Disturbances in the transcription process are involved in many human
illnesses such as cancer, heart disease and various kinds of
inflammation.
The capacity of stem cells to develop into different types of specific
cells with well-defined functions in different organs, is also linked
to how the transcription is regulated. Understanding more about the
transcription process is therefore important for the development of
different therapeutic applications of stem cells.

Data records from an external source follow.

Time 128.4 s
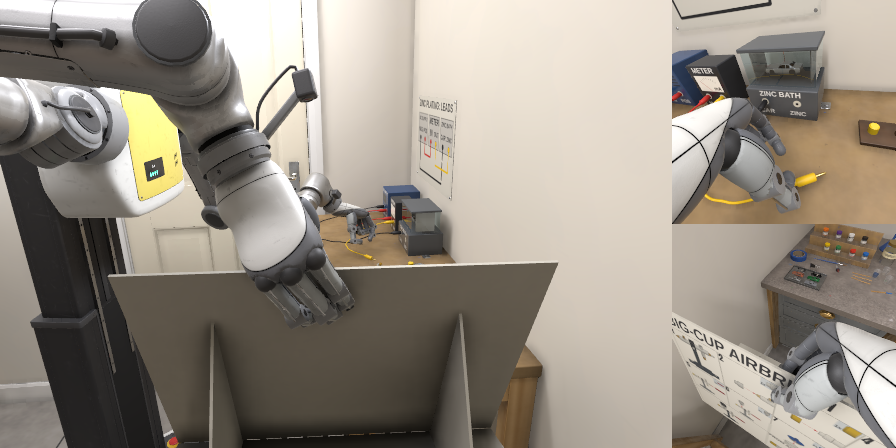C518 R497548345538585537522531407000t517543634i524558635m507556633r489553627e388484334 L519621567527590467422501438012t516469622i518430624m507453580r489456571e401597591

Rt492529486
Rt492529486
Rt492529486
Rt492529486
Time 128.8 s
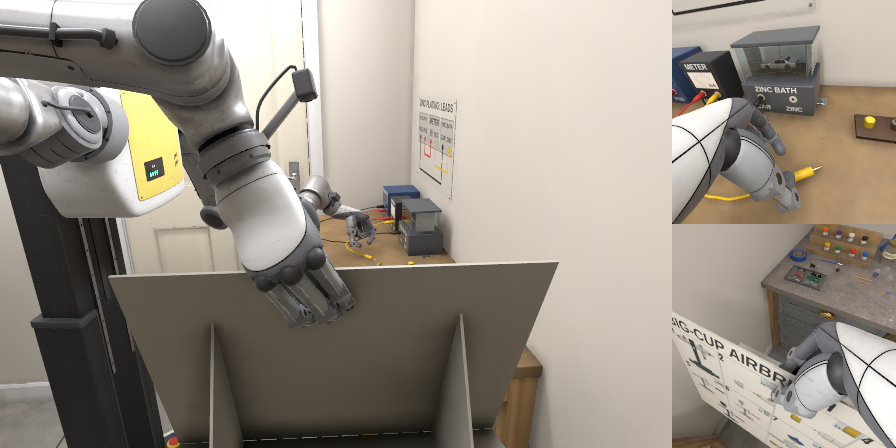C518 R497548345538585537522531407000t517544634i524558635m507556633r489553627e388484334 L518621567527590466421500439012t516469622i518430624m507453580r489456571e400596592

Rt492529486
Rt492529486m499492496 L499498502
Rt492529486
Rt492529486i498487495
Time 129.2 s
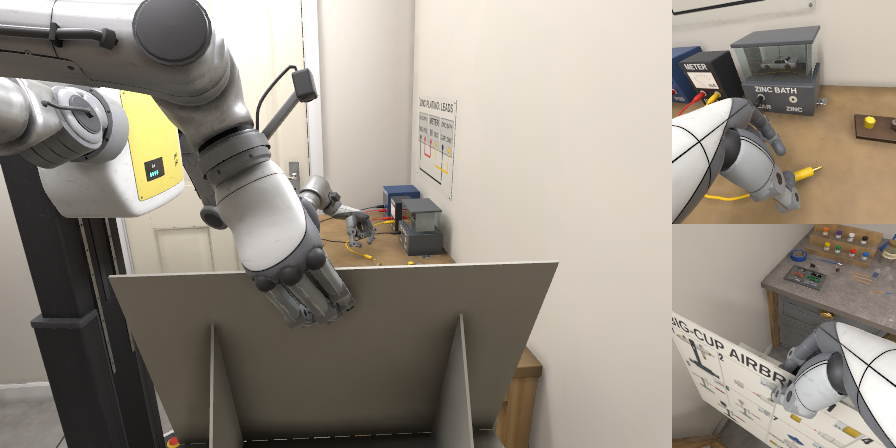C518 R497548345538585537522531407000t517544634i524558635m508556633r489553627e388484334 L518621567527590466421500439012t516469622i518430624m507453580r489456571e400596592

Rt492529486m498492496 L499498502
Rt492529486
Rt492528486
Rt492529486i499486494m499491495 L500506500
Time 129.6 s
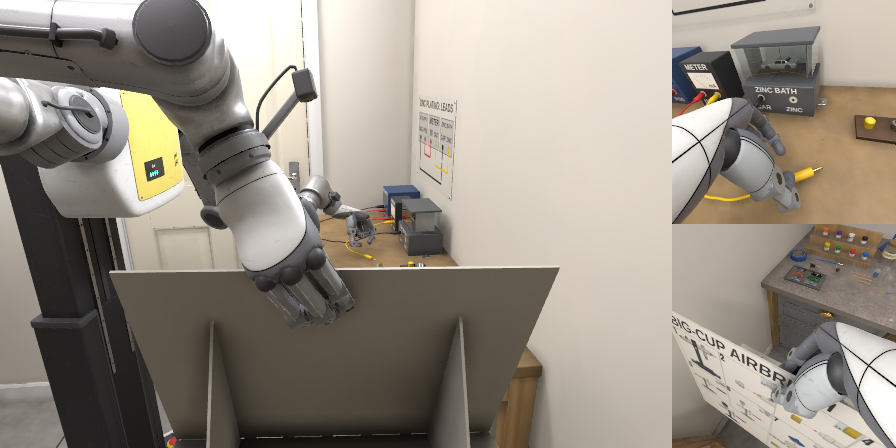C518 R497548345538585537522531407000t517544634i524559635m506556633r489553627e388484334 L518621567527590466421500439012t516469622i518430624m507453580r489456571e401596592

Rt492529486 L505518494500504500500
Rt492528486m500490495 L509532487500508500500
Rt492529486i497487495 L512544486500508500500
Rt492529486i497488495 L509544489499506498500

Forty-seven years ago, the then twelve-year-old Roger Kornberg came to
Stockholm to see his father, Arthur Kornberg, receive the Nobel Prize
in Physiology or Medicine (1959) for his studies of how genetic
information is transferred from one DNA-molecule to another. Kornberg
senior had described how genetic information is transferred from a
mother cell to its daughters. What Roger Kornberg himself has now done
is to describe how the genetic information is copied from DNA into
what is called messenger-RNA. The messenger-RNA carries the
information out of the cell nucleus so that it can be used to
construct the proteins.
Kornberg's contribution has culminated in his creation of detailed
crystallographic pictures describing the transcription apparatus in
full action in a eukaryotic cell. In his pictures (all of them created
since 2000) we can see the new RNA-strand gradually developing, as
well as the role of several other molecules necessary for the
transcription process. The pictures are so detailed that separate
atoms can be distinguished and this makes it possible to understand
the mechanisms of transcription and how it is regulated.